Hiezu ist zunächst festzustellen, daß die belangte Behörde den maßgebenden Sachverhalt im angefochtenen Bescheid nicht festgestellt und damit gegen Verfahrensvorschriften verstoßen hat. Der angefochtene Bescheid läßt aber aus folgenden Gründen auch eine unrichtige Rechtsansicht der belangten Behörde erkennen:

Nach der Aktenlage stellte sich im Abgabenverfahren die Frage einer teilweisen Verbreitung der Druckwerke "D" und "M" im Inland deswegen, weil beim erstgenannten Druckwerk Belegexemplare an die (inländischen) Auftraggeber der Anzeigen und an die Bundeskammer der gewerblichen Wirtschaft und beim zweitgenannten Druckwerk ebenfalls Belegexemplare an die die Verbreitung ins Ausland bewirkende Bundeskammer der gewerblichen Wirtschaft und überdies eine gewisse Anzahl von Exemplaren an Abonnenten der Beschwerdeführerin im Inland (überwiegend Messeaussteller auf Messen im arabischen Raum) gelangt sind.

Die belangte Behörde vertritt hiezu im angefochtenen Bescheid die Rechtsansicht, es sei bei beiden in Rede stehenden Druckwerken eine Verbreitung auch im Inland gegeben gewesen.

Diese rechtliche Würdigung wird jedoch dem geschilderten Sachverhalt bei richtiger Auslegung des Begriffes "Verbreitung" und bei der gebotenen Betrachtung jedes Druckwerkes für sich beim Druckwerk "D" nicht gerecht. Denn von einer "Verbreitung" eines Druckwerkes kann nach Ansicht des Verwaltungsgerichtshofes jedenfalls insoweit nicht gesprochen werden, als Exemplare des Druckwerkes nur als Beleg für Personen dienen, die wie der Medieninhaber, der Auftraggeber des ganzen oder von Teilen des Druckwerkes sowie der Drucker an der Herstellung des Druckwerkes beteiligt waren.
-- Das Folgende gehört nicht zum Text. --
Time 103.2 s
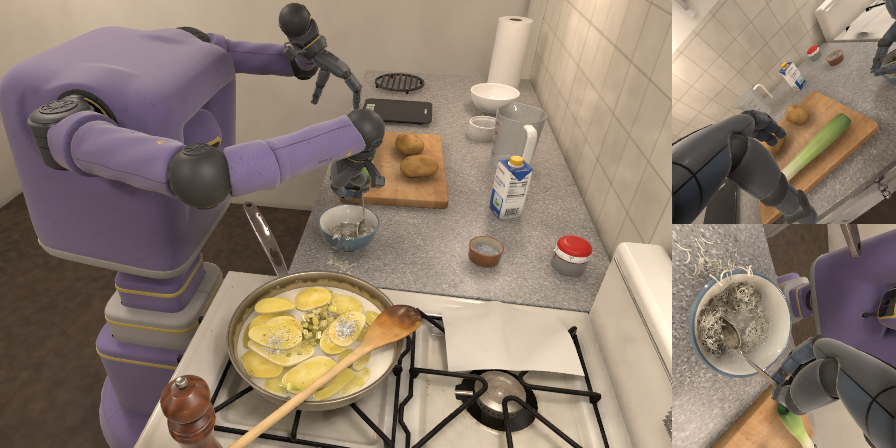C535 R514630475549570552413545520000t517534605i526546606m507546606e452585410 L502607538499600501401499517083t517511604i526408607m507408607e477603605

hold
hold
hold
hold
Hingegen könnte beim Druckwerk "M" bei dem geschilderten Sachverhalt zu Recht davon gesprochen werden, daß eine Verbreitung im Inland auch dann erfolgte, wenn die Absicht der inländischen Abnehmer in allen Fällen gewesen sein sollte, die erworbenen Exemplare des Druckwerkes in der Folge ausschließlich im Ausland zu verwenden. Auch eine geringe Verbreitung eines Druckwerkes im Inland schlösse die Annahme aus, das Druckwerk sei ausschließlich im Ausland verbreitet worden. Das nach dem Mediengesetz erforderliche Merkmal der Verbreitung "an einen größeren Personenkreis" ist hiebei mangels eines Anhaltspunktes im Gesetz für eine getrennt nach In- und Ausland vorzunehmende Beurteilung nach der Verbreitung insgesamt zu prüfen.

Der angefochtene, eine einheitliche Abgabenfestsetzung u.a. für die beiden in Rede stehenden Druckwerke enthaltende Bescheid erweist sich sohin selbst dann als inhaltlich rechtswidrig, wenn beim Druckwerk "M" zu Recht davon gesprochen werden könnte, daß die Verbreitung auch im Inland erfolgt ist.

Aus diesen Erwägungen mußte der angefochtene Bescheid gemäß § 42 Abs. 2 Z. 1 VwGG zur Gänze wegen Rechtswidrigkeit seines Inhaltes aufgehoben werden.

Die Entscheidung über den Aufwandersatz stützt sich auf die §§ 47 ff VwGG in Verbindung mit der Verordnung des Bundeskanzlers BGBl. Nr. 104/1991, insbesondere auf deren Art. III Abs. 2. Die Umsatzsteuer ist in den pauschalierten Sätzen dieser Verordnung bereits enthalten.

Stempelgebührenersatz war nur hinsichtlich der zur Beschwerdeführung erforderlichen Urkunden zuzusprechen.